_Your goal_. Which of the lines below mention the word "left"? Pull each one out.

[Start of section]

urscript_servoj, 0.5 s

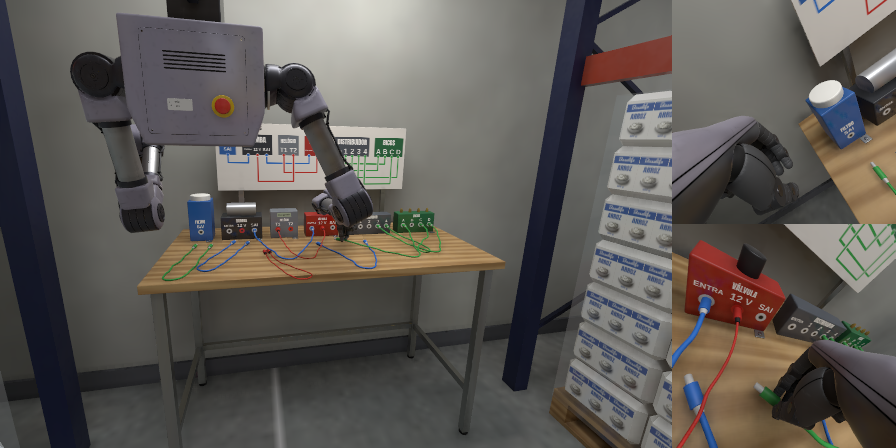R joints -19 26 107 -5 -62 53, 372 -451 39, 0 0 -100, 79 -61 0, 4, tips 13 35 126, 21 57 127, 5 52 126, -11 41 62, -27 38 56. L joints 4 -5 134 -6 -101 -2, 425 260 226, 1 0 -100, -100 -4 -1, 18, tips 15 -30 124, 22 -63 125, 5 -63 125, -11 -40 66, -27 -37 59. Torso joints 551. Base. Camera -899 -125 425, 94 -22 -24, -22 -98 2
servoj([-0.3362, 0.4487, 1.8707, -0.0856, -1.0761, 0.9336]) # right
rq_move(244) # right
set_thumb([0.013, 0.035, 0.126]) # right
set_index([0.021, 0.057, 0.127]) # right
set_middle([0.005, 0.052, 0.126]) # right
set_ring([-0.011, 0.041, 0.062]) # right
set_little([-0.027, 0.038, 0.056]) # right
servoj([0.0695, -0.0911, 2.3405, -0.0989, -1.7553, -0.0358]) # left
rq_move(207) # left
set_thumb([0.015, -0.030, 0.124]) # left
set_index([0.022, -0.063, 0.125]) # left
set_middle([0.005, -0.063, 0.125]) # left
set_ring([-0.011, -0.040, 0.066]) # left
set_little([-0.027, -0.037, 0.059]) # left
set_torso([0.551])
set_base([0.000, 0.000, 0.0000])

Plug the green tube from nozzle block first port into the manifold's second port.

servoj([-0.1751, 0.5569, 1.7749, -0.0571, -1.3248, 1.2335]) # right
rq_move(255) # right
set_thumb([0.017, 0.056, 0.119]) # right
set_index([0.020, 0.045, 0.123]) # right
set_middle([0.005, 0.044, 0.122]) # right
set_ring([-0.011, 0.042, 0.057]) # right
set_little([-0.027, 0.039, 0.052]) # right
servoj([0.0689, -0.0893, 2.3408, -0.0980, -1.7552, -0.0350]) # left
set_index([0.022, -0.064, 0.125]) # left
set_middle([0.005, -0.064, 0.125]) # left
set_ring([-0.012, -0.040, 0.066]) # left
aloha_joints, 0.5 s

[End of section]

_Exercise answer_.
servoj([0.0695, -0.0911, 2.3405, -0.0989, -1.7553, -0.0358]) # left
rq_move(207) # left
set_thumb([0.015, -0.030, 0.124]) # left
set_index([0.022, -0.063, 0.125]) # left
set_middle([0.005, -0.063, 0.125]) # left
set_ring([-0.011, -0.040, 0.066]) # left
set_little([-0.027, -0.037, 0.059]) # left
servoj([0.0689, -0.0893, 2.3408, -0.0980, -1.7552, -0.0350]) # left
set_index([0.022, -0.064, 0.125]) # left
set_middle([0.005, -0.064, 0.125]) # left
set_ring([-0.012, -0.040, 0.066]) # left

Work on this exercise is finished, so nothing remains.